NameTypeDefaultRestrictionsDescription
second_nearest_gap float2.0 min: 1.0Only link features whose distance to the second nearest neighbors (for both sides) is larger by 'second_nearest_gap' than the distance between the matched pair itself.
use_identifications stringfalse true, falseNever link features that are annotated with different peptides (features without ID's always match; only the best hit per peptide identification is considered).
ignore_charge stringfalse true, falsefalse [default]: pairing requires equal charge state (or at least one unknown charge '0'); true: Pairing irrespective of charge state
ignore_adduct stringtrue true, falsetrue [default]: pairing requires equal adducts (or at least one without adduct annotation); true: Pairing irrespective of adducts
distance_RT:max_difference float100.0 min: 0.0Never pair features with a larger RT distance (in seconds).
distance_RT:exponent float1.0 min: 0.0Normalized RT differences ([0-1], relative to 'max_difference') are raised to this power (using 1 or 2 will be fast, everything else is REALLY slow)
distance_RT:weight float1.0 min: 0.0Final RT distances are weighted by this factor
distance_MZ:max_difference float0.3 min: 0.0Never pair features with larger m/z distance (unit defined by 'unit')
distance_MZ:unit stringDa Da, ppmUnit of the 'max_difference' parameter
distance_MZ:exponent float2.0 min: 0.0Normalized ([0-1], relative to 'max_difference') m/z differences are raised to this power (using 1 or 2 will be fast, everything else is REALLY slow)
distance_MZ:weight float1.0 min: 0.0Final m/z distances are weighted by this factor
distance_intensity:exponent float1.0 min: 0.0Differences in relative intensity ([0-1]) are raised to this power (using 1 or 2 will be fast, everything else is REALLY slow)
distance_intensity:weight float0.0 min: 0.0Final intensity distances are weighted by this factor
distance_intensity:log_transform stringdisabled enabled, disabledLog-transform intensities? If disabled, d = |int_f2 - int_f1| / int_max. If enabled, d = |log(int_f2 + 1) - log(int_f1 + 1)| / log(int_max + 1))

Note:

Member Typedef Documentation

◆ Base

Base class.

Member Enumeration Documentation

◆ anonymous enum

anonymous enum
protected
Enumerator
RT 
MZ 

Constructor & Destructor Documentation

◆ StablePairFinder()

Constructor.

◆ ~StablePairFinder()

~StablePairFinder ( )
inlineoverride

Destructor.

Member Function Documentation

◆ compatibleIDs_()

bool compatibleIDs_ ( const ConsensusFeature feat1,
const ConsensusFeature feat2 
) const
protected

Checks if the peptide IDs of two features are compatible.

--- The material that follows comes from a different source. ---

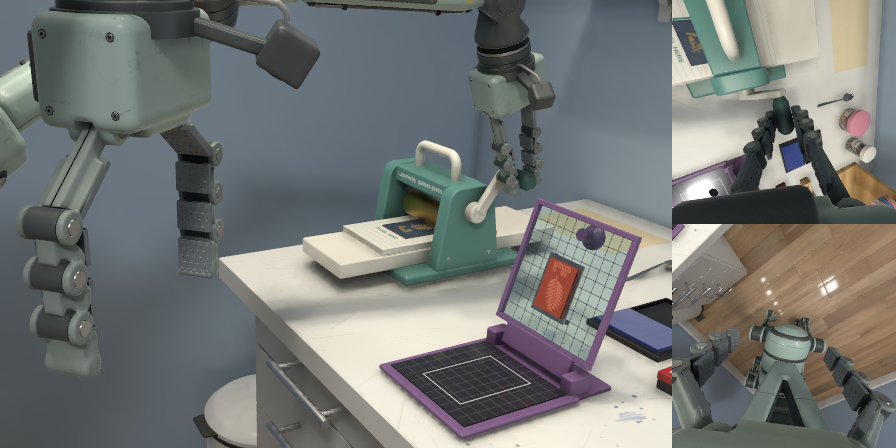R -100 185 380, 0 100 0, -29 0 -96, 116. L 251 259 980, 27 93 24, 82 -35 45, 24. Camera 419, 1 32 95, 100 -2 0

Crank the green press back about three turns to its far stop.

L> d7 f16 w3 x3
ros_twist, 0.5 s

A feature without identification is always compatible. Otherwise, two features are compatible if the best peptide hits of their identifications have the same sequences.

◆ create()

static BaseGroupFinder* create ( )
inlinestatic

Returns an instance of this class.

◆ getBestHitSequence_()

const AASequence& getBestHitSequence_ ( const PeptideIdentification peptideIdentification) const
protected

Returns the highest scoring peptide hit in the the given peptide identification.

Parameters
peptideIdentificationThe peptideIdentification to scan.

◆ getProductName()

static const String getProductName ( )
inlinestatic

Returns the name of this module.

◆ run()

void run ( const std::vector< ConsensusMap > &  input_maps,
ConsensusMap result_map 
)
overridevirtual

Run the algorithm.

Note
Exactly two input maps must be provided.
Exceptions
Exception::IllegalArgumentis thrown if the input data is not valid.

Implements BaseGroupFinder.

◆ updateMembers_()

void updateMembers_ ( )
overrideprotectedvirtual

This method is used to update extra member variables at the end of the setParameters() method.

Also call it at the end of the derived classes' copy constructor and assignment operator.

The default implementation is empty.

Reimplemented from DefaultParamHandler.

Member Data Documentation

◆ second_nearest_gap_

double second_nearest_gap_
protected

The distance to the second nearest neighbors must be by this factor larger than the distance to the matched element itself.

◆ use_IDs_

bool use_IDs_
protected

Only match if peptide IDs are compatible?